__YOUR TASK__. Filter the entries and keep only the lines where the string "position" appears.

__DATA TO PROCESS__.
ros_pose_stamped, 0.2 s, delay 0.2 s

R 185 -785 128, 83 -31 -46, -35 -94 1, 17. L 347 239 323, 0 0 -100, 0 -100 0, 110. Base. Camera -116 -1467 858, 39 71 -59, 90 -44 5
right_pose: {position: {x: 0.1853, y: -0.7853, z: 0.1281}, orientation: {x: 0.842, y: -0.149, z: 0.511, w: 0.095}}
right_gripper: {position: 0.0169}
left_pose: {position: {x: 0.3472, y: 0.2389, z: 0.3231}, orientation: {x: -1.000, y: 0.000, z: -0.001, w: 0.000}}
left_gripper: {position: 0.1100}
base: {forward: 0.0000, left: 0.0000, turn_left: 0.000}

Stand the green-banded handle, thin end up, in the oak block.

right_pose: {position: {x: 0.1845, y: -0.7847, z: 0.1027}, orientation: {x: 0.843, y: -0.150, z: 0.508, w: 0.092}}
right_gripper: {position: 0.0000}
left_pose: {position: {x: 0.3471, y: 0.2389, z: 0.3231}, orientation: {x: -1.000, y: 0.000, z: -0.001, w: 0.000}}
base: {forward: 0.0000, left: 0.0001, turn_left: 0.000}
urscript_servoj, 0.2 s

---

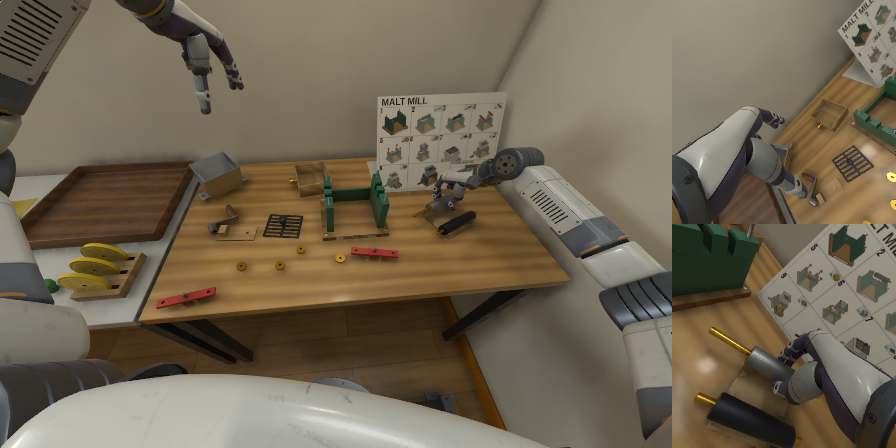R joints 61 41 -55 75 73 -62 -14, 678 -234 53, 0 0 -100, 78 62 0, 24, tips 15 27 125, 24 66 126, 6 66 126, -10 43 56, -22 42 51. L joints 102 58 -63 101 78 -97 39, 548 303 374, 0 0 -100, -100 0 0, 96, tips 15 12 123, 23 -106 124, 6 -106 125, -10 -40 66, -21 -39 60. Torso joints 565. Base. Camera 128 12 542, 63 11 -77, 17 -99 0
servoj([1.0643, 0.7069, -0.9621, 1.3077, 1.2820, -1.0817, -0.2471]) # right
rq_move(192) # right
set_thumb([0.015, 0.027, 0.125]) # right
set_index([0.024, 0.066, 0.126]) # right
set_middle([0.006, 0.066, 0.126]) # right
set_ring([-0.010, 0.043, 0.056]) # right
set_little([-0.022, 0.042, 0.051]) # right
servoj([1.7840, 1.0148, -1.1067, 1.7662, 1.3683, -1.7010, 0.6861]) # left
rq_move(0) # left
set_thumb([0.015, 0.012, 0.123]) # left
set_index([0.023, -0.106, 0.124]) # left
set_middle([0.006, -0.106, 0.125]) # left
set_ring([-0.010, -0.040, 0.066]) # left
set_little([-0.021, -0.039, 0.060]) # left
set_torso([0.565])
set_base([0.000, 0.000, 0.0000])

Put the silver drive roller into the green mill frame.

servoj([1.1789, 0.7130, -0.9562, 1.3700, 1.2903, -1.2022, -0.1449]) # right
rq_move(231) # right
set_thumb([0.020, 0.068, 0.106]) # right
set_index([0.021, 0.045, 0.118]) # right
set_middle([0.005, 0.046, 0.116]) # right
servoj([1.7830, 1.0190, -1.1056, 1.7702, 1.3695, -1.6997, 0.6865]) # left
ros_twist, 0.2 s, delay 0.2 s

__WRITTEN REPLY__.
right_pose: {position: {x: 0.1853, y: -0.7853, z: 0.1281}, orientation: {x: 0.842, y: -0.149, z: 0.511, w: 0.095}}
right_gripper: {position: 0.0169}
left_pose: {position: {x: 0.3472, y: 0.2389, z: 0.3231}, orientation: {x: -1.000, y: 0.000, z: -0.001, w: 0.000}}
left_gripper: {position: 0.1100}
right_pose: {position: {x: 0.1845, y: -0.7847, z: 0.1027}, orientation: {x: 0.843, y: -0.150, z: 0.508, w: 0.092}}
right_gripper: {position: 0.0000}
left_pose: {position: {x: 0.3471, y: 0.2389, z: 0.3231}, orientation: {x: -1.000, y: 0.000, z: -0.001, w: 0.000}}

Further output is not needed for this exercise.